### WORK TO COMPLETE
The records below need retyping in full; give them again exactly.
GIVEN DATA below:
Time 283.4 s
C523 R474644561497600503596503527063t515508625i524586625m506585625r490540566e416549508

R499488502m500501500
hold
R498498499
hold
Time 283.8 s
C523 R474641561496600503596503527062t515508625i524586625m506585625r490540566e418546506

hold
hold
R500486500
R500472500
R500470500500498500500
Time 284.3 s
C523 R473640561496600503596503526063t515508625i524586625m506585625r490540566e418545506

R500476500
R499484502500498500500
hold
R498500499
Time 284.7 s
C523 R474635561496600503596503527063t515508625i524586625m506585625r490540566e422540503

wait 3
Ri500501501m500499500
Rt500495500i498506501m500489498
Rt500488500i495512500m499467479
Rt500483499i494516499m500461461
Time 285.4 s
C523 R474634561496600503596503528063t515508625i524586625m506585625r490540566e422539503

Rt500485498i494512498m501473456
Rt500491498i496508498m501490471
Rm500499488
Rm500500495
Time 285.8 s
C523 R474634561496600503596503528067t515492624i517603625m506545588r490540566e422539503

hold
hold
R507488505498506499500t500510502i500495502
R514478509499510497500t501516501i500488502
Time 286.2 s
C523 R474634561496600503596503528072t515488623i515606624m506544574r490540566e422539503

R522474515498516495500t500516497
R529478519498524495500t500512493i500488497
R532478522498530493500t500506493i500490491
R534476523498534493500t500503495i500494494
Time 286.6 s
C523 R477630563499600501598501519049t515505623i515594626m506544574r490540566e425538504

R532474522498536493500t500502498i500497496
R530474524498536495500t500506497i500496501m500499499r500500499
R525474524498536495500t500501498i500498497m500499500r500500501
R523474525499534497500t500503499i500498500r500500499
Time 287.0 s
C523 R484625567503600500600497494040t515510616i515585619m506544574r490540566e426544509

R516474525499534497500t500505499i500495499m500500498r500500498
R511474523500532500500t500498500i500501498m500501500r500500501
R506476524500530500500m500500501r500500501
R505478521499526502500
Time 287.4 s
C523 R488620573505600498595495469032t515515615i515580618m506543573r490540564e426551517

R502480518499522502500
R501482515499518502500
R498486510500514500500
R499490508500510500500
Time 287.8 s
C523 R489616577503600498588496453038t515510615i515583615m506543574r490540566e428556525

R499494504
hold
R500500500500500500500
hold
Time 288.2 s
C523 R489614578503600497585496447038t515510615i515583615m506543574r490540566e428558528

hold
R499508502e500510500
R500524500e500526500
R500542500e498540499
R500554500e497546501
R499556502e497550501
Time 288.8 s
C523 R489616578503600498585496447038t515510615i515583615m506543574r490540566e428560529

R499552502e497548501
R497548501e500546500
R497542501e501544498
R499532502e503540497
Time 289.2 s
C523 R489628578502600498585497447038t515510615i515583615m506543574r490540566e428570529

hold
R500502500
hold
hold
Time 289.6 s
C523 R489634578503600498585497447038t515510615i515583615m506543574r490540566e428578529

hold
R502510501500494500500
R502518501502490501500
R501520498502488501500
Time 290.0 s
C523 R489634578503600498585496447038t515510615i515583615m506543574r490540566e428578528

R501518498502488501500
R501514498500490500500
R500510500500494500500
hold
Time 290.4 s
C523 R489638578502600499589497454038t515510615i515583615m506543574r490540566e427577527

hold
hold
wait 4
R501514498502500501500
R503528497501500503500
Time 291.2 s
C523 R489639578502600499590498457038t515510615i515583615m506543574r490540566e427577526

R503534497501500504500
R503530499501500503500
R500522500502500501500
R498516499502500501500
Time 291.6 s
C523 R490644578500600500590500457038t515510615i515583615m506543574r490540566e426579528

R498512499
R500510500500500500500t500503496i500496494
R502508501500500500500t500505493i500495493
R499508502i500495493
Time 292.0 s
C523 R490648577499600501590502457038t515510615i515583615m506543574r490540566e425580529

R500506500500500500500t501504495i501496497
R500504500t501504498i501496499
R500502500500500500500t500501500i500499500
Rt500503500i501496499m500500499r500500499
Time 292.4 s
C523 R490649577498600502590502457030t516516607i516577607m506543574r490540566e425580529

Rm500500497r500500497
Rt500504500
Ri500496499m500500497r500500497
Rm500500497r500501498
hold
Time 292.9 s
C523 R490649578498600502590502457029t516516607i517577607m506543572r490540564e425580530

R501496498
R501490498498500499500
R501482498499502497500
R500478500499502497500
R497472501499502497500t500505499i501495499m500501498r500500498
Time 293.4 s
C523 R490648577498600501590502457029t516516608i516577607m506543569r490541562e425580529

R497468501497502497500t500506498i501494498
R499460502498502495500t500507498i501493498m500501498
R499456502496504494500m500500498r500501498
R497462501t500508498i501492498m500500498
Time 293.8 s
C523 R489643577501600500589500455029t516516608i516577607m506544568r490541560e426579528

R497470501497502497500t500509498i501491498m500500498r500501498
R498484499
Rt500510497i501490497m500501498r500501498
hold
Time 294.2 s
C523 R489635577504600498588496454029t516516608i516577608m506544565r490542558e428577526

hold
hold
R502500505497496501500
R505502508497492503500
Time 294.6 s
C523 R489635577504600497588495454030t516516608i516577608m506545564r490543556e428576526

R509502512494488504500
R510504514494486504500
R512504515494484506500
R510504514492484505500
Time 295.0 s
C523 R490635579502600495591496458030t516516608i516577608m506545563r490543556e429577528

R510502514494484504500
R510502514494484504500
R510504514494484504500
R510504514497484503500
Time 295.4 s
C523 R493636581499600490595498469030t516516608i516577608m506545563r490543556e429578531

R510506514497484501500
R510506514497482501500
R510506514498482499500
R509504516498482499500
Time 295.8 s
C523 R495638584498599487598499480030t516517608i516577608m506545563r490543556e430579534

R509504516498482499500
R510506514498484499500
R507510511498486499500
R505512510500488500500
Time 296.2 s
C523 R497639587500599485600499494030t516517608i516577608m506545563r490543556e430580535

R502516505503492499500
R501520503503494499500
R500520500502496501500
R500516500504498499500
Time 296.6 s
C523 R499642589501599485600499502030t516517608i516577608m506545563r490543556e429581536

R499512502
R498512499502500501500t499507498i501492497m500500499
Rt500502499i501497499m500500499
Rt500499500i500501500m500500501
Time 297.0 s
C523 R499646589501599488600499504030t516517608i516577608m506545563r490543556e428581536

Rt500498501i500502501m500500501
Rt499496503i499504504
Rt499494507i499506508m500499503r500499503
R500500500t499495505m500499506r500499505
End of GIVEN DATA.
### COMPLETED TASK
Time 283.4 s
C523 R474644561497600503596503527063t515508625i524586625m506585625r490540566e416549508

R499488502m500501500
hold
R498498499
hold
Time 283.8 s
C523 R474641561496600503596503527062t515508625i524586625m506585625r490540566e418546506

hold
hold
R500486500
R500472500
R500470500500498500500
Time 284.3 s
C523 R473640561496600503596503526063t515508625i524586625m506585625r490540566e418545506

R500476500
R499484502500498500500
hold
R498500499
Time 284.7 s
C523 R474635561496600503596503527063t515508625i524586625m506585625r490540566e422540503

wait 3
Ri500501501m500499500
Rt500495500i498506501m500489498
Rt500488500i495512500m499467479
Rt500483499i494516499m500461461
Time 285.4 s
C523 R474634561496600503596503528063t515508625i524586625m506585625r490540566e422539503

Rt500485498i494512498m501473456
Rt500491498i496508498m501490471
Rm500499488
Rm500500495
Time 285.8 s
C523 R474634561496600503596503528067t515492624i517603625m506545588r490540566e422539503

hold
hold
R507488505498506499500t500510502i500495502
R514478509499510497500t501516501i500488502
Time 286.2 s
C523 R474634561496600503596503528072t515488623i515606624m506544574r490540566e422539503

R522474515498516495500t500516497
R529478519498524495500t500512493i500488497
R532478522498530493500t500506493i500490491
R534476523498534493500t500503495i500494494
Time 286.6 s
C523 R477630563499600501598501519049t515505623i515594626m506544574r490540566e425538504

R532474522498536493500t500502498i500497496
R530474524498536495500t500506497i500496501m500499499r500500499
R525474524498536495500t500501498i500498497m500499500r500500501
R523474525499534497500t500503499i500498500r500500499
Time 287.0 s
C523 R484625567503600500600497494040t515510616i515585619m506544574r490540566e426544509

R516474525499534497500t500505499i500495499m500500498r500500498
R511474523500532500500t500498500i500501498m500501500r500500501
R506476524500530500500m500500501r500500501
R505478521499526502500
Time 287.4 s
C523 R488620573505600498595495469032t515515615i515580618m506543573r490540564e426551517

R502480518499522502500
R501482515499518502500
R498486510500514500500
R499490508500510500500
Time 287.8 s
C523 R489616577503600498588496453038t515510615i515583615m506543574r490540566e428556525

R499494504
hold
R500500500500500500500
hold
Time 288.2 s
C523 R489614578503600497585496447038t515510615i515583615m506543574r490540566e428558528

hold
R499508502e500510500
R500524500e500526500
R500542500e498540499
R500554500e497546501
R499556502e497550501
Time 288.8 s
C523 R489616578503600498585496447038t515510615i515583615m506543574r490540566e428560529

R499552502e497548501
R497548501e500546500
R497542501e501544498
R499532502e503540497
Time 289.2 s
C523 R489628578502600498585497447038t515510615i515583615m506543574r490540566e428570529

hold
R500502500
hold
hold
Time 289.6 s
C523 R489634578503600498585497447038t515510615i515583615m506543574r490540566e428578529

hold
R502510501500494500500
R502518501502490501500
R501520498502488501500
Time 290.0 s
C523 R489634578503600498585496447038t515510615i515583615m506543574r490540566e428578528

R501518498502488501500
R501514498500490500500
R500510500500494500500
hold
Time 290.4 s
C523 R489638578502600499589497454038t515510615i515583615m506543574r490540566e427577527

hold
hold
wait 4
R501514498502500501500
R503528497501500503500
Time 291.2 s
C523 R489639578502600499590498457038t515510615i515583615m506543574r490540566e427577526

R503534497501500504500
R503530499501500503500
R500522500502500501500
R498516499502500501500
Time 291.6 s
C523 R490644578500600500590500457038t515510615i515583615m506543574r490540566e426579528

R498512499
R500510500500500500500t500503496i500496494
R502508501500500500500t500505493i500495493
R499508502i500495493
Time 292.0 s
C523 R490648577499600501590502457038t515510615i515583615m506543574r490540566e425580529

R500506500500500500500t501504495i501496497
R500504500t501504498i501496499
R500502500500500500500t500501500i500499500
Rt500503500i501496499m500500499r500500499
Time 292.4 s
C523 R490649577498600502590502457030t516516607i516577607m506543574r490540566e425580529

Rm500500497r500500497
Rt500504500
Ri500496499m500500497r500500497
Rm500500497r500501498
hold
Time 292.9 s
C523 R490649578498600502590502457029t516516607i517577607m506543572r490540564e425580530

R501496498
R501490498498500499500
R501482498499502497500
R500478500499502497500
R497472501499502497500t500505499i501495499m500501498r500500498
Time 293.4 s
C523 R490648577498600501590502457029t516516608i516577607m506543569r490541562e425580529

R497468501497502497500t500506498i501494498
R499460502498502495500t500507498i501493498m500501498
R499456502496504494500m500500498r500501498
R497462501t500508498i501492498m500500498
Time 293.8 s
C523 R489643577501600500589500455029t516516608i516577607m506544568r490541560e426579528

R497470501497502497500t500509498i501491498m500500498r500501498
R498484499
Rt500510497i501490497m500501498r500501498
hold
Time 294.2 s
C523 R489635577504600498588496454029t516516608i516577608m506544565r490542558e428577526

hold
hold
R502500505497496501500
R505502508497492503500
Time 294.6 s
C523 R489635577504600497588495454030t516516608i516577608m506545564r490543556e428576526

R509502512494488504500
R510504514494486504500
R512504515494484506500
R510504514492484505500
Time 295.0 s
C523 R490635579502600495591496458030t516516608i516577608m506545563r490543556e429577528

R510502514494484504500
R510502514494484504500
R510504514494484504500
R510504514497484503500
Time 295.4 s
C523 R493636581499600490595498469030t516516608i516577608m506545563r490543556e429578531

R510506514497484501500
R510506514497482501500
R510506514498482499500
R509504516498482499500
Time 295.8 s
C523 R495638584498599487598499480030t516517608i516577608m506545563r490543556e430579534

R509504516498482499500
R510506514498484499500
R507510511498486499500
R505512510500488500500
Time 296.2 s
C523 R497639587500599485600499494030t516517608i516577608m506545563r490543556e430580535

R502516505503492499500
R501520503503494499500
R500520500502496501500
R500516500504498499500
Time 296.6 s
C523 R499642589501599485600499502030t516517608i516577608m506545563r490543556e429581536

R499512502
R498512499502500501500t499507498i501492497m500500499
Rt500502499i501497499m500500499
Rt500499500i500501500m500500501
Time 297.0 s
C523 R499646589501599488600499504030t516517608i516577608m506545563r490543556e428581536

Rt500498501i500502501m500500501
Rt499496503i499504504
Rt499494507i499506508m500499503r500499503
R500500500t499495505m500499506r500499505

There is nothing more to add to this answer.